Consumers’ card balances surged in March, breaking a two-month streak of declines and helping boost overall consumer credit card balances by 10.2 percent — the single biggest increase in more than a decade
The Federal Reserve’s latest G.19 consumer credit report showed a strong 7.8 percent rise in revolving debt as more consumers pulled out their wallets and let their card balances swell. Revolving debt, which is made up almost entirely of credit card debt, rose by $5.1 billion in March to $798.5 billion.
March’s rise in credit card debt marks the first time this year card balances have grown. Consumer debt tumbled in the first two months of 2012, after rising steadily for four straight months. However, experts say that shrinking card balances in January and February were likely due to seasonal factors — chiefly, paying off holiday debt — and shouldn’t be taken as an indication that consumers are pulling back on credit.
“I think that was a temporary blip,” says David Nice, an associate economist with Mesirow Financial. The economy has been growing steadily, says Nice, and retail sales have been especially strong in the past several months.
Now that consumers have put the holiday bills behind them, they’re likely to resume charging to their cards, adds Dennis Moroney, research director in the bank cards division with advisory services firm TowerGroup.
The Fed’s G.19 consumer credit report also looks at nonrevolving debt, which includes auto loans, student loans and loans for mobile homes, boats and trailers. Nonrevolving debt went up 11.3 percent to $1.7 trillion in March. Overall consumer credit — the combination of both revolving and nonrevolving debt — jumped 10.2 percent in March, hitting $2.5 trillion.
“The last time we saw an increase that large or larger was in November of 2001 when total consumer credit increased by 18.4 percent,” says Susan Stawick, a spokeswoman for the Federal Reserve.
The new normal?
Despite the smaller balances in the first two months of the year, card balances have grown five months out of seven and experts predict that we’ll continue to see balances rise as more cardholders get comfortable with bigger balances.
The fitful increases in the past seven months mark a significant departure from the previous three years when recession-weary consumers concentrated on paying down their existing credit card debt.

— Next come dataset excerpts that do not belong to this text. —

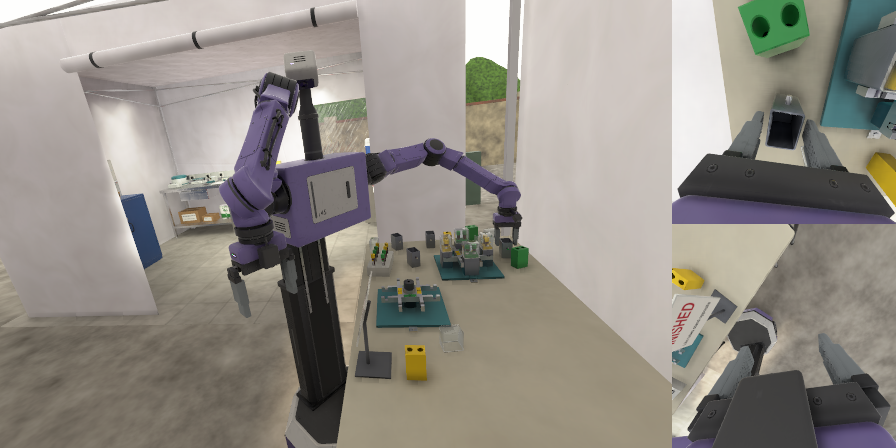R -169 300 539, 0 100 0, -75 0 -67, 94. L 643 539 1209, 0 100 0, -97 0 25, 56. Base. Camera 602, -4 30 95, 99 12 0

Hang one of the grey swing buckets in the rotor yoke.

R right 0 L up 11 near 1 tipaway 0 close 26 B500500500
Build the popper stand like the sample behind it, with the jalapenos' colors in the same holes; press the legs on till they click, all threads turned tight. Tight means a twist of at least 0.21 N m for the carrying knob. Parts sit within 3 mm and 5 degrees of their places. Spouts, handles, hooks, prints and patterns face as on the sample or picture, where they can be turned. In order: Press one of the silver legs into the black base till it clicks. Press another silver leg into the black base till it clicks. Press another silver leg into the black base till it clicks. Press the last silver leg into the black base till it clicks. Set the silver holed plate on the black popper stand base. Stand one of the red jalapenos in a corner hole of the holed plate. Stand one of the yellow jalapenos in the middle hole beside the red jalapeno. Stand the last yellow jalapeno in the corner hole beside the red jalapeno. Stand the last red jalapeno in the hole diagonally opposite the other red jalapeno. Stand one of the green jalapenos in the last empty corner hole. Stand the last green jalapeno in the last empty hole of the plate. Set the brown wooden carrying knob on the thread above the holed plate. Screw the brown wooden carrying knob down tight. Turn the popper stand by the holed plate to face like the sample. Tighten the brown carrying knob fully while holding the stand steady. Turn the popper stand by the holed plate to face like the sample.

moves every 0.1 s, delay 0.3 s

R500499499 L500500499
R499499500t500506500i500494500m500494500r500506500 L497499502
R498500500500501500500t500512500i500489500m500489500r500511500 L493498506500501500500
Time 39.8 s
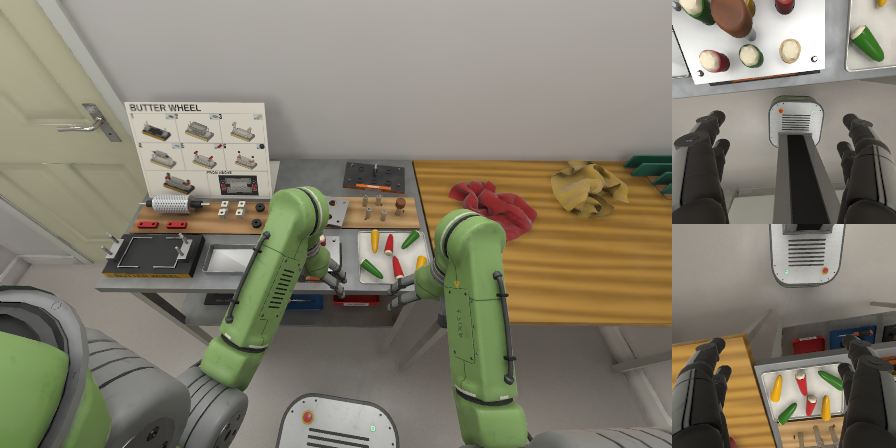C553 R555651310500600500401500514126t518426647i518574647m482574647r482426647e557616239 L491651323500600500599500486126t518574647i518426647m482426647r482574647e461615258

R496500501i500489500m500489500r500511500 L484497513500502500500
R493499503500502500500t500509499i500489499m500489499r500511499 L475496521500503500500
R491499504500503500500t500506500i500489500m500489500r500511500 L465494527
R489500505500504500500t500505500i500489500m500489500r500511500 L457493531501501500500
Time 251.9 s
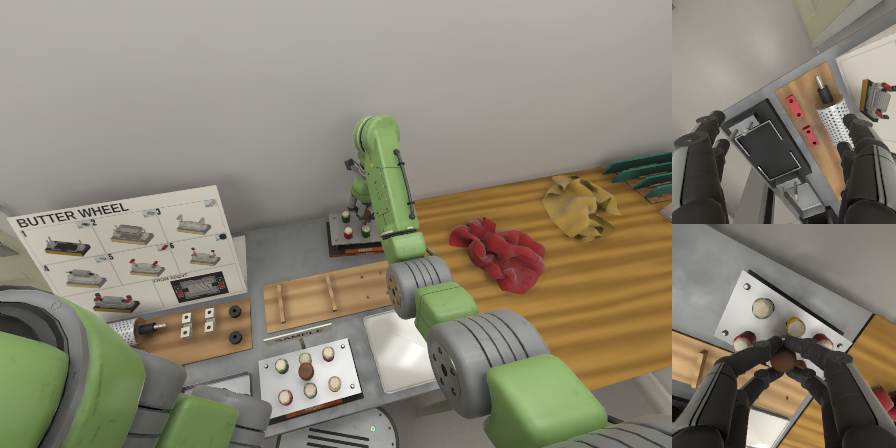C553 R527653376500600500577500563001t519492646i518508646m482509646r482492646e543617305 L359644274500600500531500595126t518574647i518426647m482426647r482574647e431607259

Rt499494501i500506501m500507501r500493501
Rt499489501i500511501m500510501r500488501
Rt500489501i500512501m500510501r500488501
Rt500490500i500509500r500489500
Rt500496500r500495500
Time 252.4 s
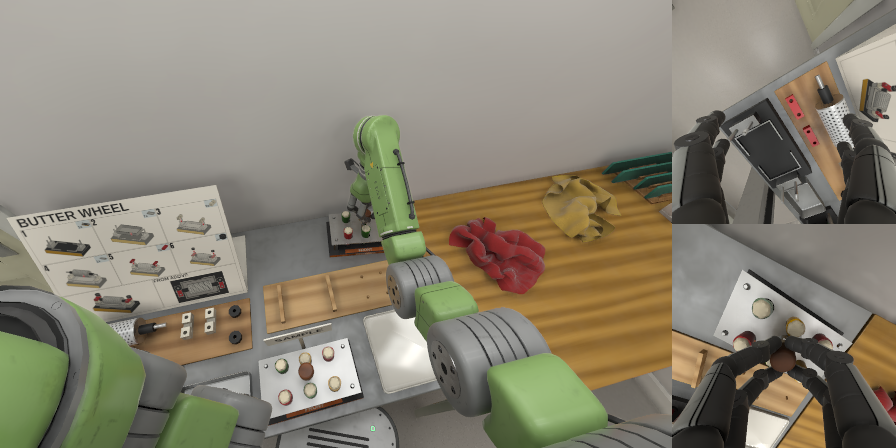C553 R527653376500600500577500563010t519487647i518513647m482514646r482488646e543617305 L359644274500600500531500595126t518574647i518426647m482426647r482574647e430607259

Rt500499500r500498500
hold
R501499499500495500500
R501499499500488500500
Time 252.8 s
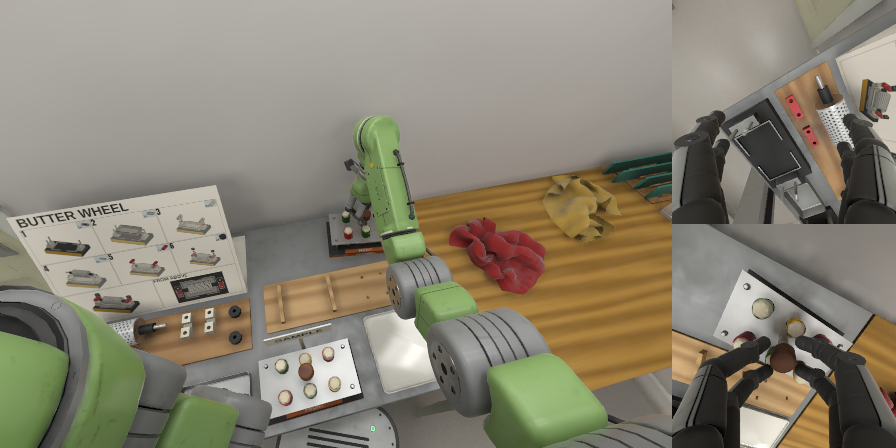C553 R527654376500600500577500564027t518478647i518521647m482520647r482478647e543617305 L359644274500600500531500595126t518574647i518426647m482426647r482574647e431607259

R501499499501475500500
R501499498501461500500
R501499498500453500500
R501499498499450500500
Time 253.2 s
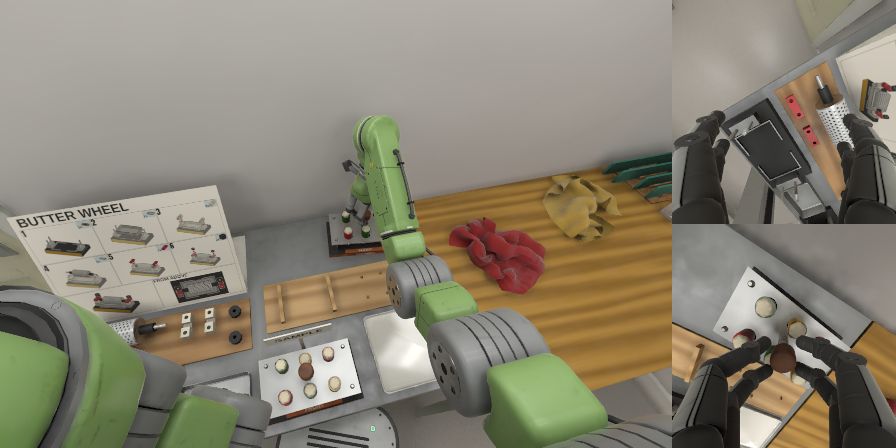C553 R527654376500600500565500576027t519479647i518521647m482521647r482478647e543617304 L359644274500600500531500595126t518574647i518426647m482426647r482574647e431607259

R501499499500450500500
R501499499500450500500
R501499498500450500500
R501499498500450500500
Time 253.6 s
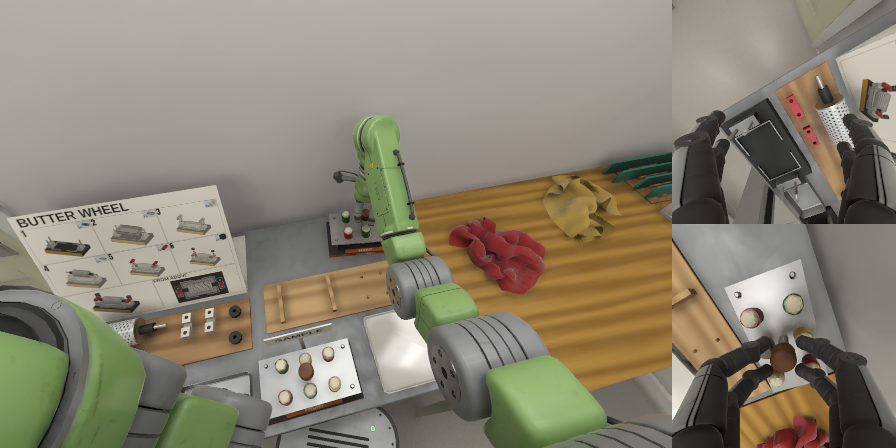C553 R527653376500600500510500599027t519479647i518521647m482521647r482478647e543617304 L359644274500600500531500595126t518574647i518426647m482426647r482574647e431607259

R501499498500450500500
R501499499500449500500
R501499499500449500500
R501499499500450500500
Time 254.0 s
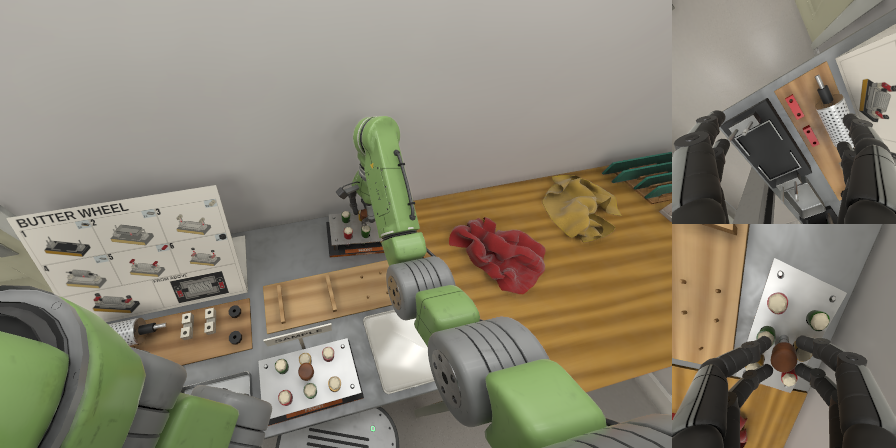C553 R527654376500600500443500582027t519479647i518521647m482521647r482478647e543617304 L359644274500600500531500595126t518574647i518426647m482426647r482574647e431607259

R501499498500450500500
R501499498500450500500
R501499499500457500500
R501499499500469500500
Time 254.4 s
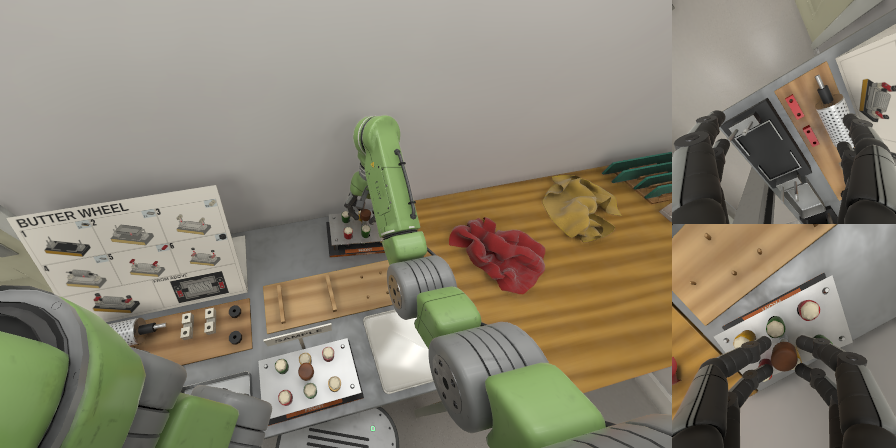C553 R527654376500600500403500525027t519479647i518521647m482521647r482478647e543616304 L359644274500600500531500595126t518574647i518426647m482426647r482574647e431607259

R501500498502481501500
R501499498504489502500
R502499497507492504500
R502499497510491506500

During the depths of the recession, banks made it much more difficult for consumers with less than perfect credit to borrow, and charged off significant debt from those unable to pay their bills. Consumers, meanwhile, cut back on spending and largely ignored new card offers. However, now that the economy is showing signs of life again, cardholders and banks are beginning to reconcile and that’s good news for economic growth, say experts.
For example, banks are gradually easing their lending standards, according to data released at the end of April by the Federal Reserve, making it easier for cardholders with less-than-perfect credit to qualify for cards with favorable terms. Meanwhile, consumers are showing a bigger appetite for credit and applying for more cards.
The number of people who are missing their credit card payments is also down significantly, adds Moroney, and that’s made it easier for banks to take risks on new cardholders. “The banks are a little more emboldened to be easing credit and they are,” he says.
That said, consumers are still facing an uncertain economic environment and that makes it difficult to predict how their finances will fare throughout the year. The U.S. economy added just 115,000 jobs in April, according to the Bureau of Labor Statistics, disappointing economists who hoped for more robust growth.
“The jobs numbers are not as strong as we would like and that may lead some people to feel insecure about their jobs even though we haven’t seen mass layoffs,” says Nice.
Consumers are also contending with higher food and gas prices, which may be pushing card balances up and increasing consumers’ uncertainty about their ability to pay their bills. The consumer price index rose .3 percent, according to the labor bureau, down slightly from February.
However, despite the higher prices and lackluster jobs numbers, consumers are still hitting the malls, according to the National Retail Foundation, and spending more of their income on discretionary items such as building materials and gardening supplies, clothing and entertainment.
“There’s a lot of pent-up demand in the market,” says Nice. “A lot of people had been sitting on the sidelines waiting for better economic numbers.” Now that the economy is looking slightly better, they’re ready to start replacing broken-down goods.
Many consumers also say they are feeling better about their personal finances, according to the Thomson Reuters/University of Michigan Survey of Consumers, and are less pessimistic about their jobs prospects.
“More households reported an improved financial situation than anytime in the past four years and more consumers than ever before in the long history of the surveys reported hearing of improved employment conditions,” said University of Michigan economist Richard Curtin in a news release. “Although consumers are not yet optimistic about future economic prospects, pessimism has recently faded at a rapid pace,” added Curtin.